赵泛舟做饭的时候,张泯如往常一样处理了一些工作,但这顿饭吃得格外安静。赵泛舟给他夹什么菜,他就吃什么菜,碗里的菜空了就闷头吃白粥。

赵泛舟心疼得很又无计可施,边洗碗边思考着等下要带张泯去哪里散散步才好,或者是去买一些甜点,又或者喝一点酒。等到收拾停当,张泯踢踢踏踏地过来,堵在厨房门口环住了赵泛舟的腰。

赵泛舟揉揉靠在自己颈窝里的脑袋,把他抱在怀里。

“哥,你好好抱我一会儿。”张泯的声音有一种秋雨落下前的潮湿感。

这会儿没有张家的养子也没有四海集团的张总,他只想当一个小孩,一个受了委屈好想哭的小孩,一个只想要一点点安慰的小孩。

从张泯知道自己的身世那一刻,他就失去了在父母面前做小孩的权利,人本应该无论在什么年龄都可以抱着自己的妈妈撒个娇说“妈妈,我今天好累哦”。但张泯就必须只能是得体坚强的成年人,如果他不够优秀,会连喊妈妈的机会都被剥夺了。

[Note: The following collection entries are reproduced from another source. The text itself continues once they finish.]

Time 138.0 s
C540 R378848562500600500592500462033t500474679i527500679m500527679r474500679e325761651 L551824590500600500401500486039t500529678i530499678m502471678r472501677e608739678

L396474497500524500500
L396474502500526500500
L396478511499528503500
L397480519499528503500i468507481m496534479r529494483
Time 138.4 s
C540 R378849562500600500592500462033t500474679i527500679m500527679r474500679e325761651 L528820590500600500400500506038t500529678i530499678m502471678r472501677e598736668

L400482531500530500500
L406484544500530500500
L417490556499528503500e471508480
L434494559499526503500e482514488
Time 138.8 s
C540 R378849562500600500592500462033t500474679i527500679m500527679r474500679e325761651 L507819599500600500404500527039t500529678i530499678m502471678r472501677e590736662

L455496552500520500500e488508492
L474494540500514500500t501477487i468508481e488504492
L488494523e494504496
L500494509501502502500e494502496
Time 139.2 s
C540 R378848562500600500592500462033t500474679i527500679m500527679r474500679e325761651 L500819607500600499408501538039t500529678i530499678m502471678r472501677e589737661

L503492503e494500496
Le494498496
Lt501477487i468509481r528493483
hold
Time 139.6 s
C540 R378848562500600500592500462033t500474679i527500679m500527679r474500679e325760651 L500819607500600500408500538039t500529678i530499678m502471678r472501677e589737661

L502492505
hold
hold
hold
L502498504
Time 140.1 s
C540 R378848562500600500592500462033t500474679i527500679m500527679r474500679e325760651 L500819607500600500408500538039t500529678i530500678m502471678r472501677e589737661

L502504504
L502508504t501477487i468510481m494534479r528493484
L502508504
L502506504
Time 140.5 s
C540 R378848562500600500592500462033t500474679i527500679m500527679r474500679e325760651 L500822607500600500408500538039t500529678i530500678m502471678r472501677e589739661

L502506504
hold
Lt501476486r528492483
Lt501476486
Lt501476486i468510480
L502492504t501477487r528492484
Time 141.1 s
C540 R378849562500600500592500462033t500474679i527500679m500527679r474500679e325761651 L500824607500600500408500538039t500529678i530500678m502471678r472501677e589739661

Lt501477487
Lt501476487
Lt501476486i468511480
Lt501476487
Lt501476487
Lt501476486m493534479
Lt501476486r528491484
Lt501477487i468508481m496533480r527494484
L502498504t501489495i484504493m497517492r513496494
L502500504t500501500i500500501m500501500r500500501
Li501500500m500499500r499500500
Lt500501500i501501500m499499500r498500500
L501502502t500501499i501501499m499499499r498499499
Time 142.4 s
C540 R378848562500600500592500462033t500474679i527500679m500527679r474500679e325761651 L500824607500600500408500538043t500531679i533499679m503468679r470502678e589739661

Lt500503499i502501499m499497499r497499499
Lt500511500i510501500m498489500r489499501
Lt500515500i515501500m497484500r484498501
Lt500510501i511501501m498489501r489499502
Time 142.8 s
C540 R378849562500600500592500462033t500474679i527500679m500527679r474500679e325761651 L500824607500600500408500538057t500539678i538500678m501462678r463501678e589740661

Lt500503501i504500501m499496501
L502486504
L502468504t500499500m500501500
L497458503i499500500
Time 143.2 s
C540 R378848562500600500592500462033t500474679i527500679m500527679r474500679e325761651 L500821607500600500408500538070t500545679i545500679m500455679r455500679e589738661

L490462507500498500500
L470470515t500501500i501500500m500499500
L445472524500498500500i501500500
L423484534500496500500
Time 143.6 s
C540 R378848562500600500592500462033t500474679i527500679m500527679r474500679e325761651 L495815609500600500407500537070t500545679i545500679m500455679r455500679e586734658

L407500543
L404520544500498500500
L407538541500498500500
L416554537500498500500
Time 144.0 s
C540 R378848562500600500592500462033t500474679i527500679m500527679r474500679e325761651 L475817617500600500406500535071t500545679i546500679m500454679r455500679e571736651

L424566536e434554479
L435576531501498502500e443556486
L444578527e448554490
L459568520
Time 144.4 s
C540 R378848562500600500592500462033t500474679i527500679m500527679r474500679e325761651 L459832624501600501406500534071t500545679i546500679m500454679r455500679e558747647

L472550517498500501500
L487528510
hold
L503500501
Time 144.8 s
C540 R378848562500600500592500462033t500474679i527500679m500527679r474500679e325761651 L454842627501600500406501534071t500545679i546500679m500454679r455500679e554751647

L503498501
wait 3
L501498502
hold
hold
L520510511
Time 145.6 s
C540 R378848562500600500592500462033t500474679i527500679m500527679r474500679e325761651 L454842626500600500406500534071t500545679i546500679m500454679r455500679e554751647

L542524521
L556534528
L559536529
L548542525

赵泛舟被他喊得心都要揪起来,就这么拥着把所有脆弱都暴露给他的张泯轻言安抚:“我在呢。”

张泯“嗯”了一声,收收胳膊抱得更紧了。

房间里安静下来,只听得见彼此的呼吸声,还有张泯窸窸窣窣一再往赵泛舟怀里钻的动静,直到他半个脚掌都踩在赵泛舟的脚面上,还是像一只不安的幼兽蹭来蹭去。

张泯拽拽赵泛舟的后衣摆。

赵泛舟问:“怎么啦?”

张泯松开一条胳膊指指方向,他们那个小小的影音室。

赵泛舟把靠垫拿下来,靠着沙发坐在地毯上岔开两条长腿,让张泯坐在自己用身体围出来的圈里,从背后把他严严实实地抱在怀里。然后随手选了一部看过的宫崎骏的动画,任由它自己一帧一帧地转换画面。

小小的空间,昏暗的光线。张泯渐渐安静下来,直直地望着电影画面,也不知看进去了没有。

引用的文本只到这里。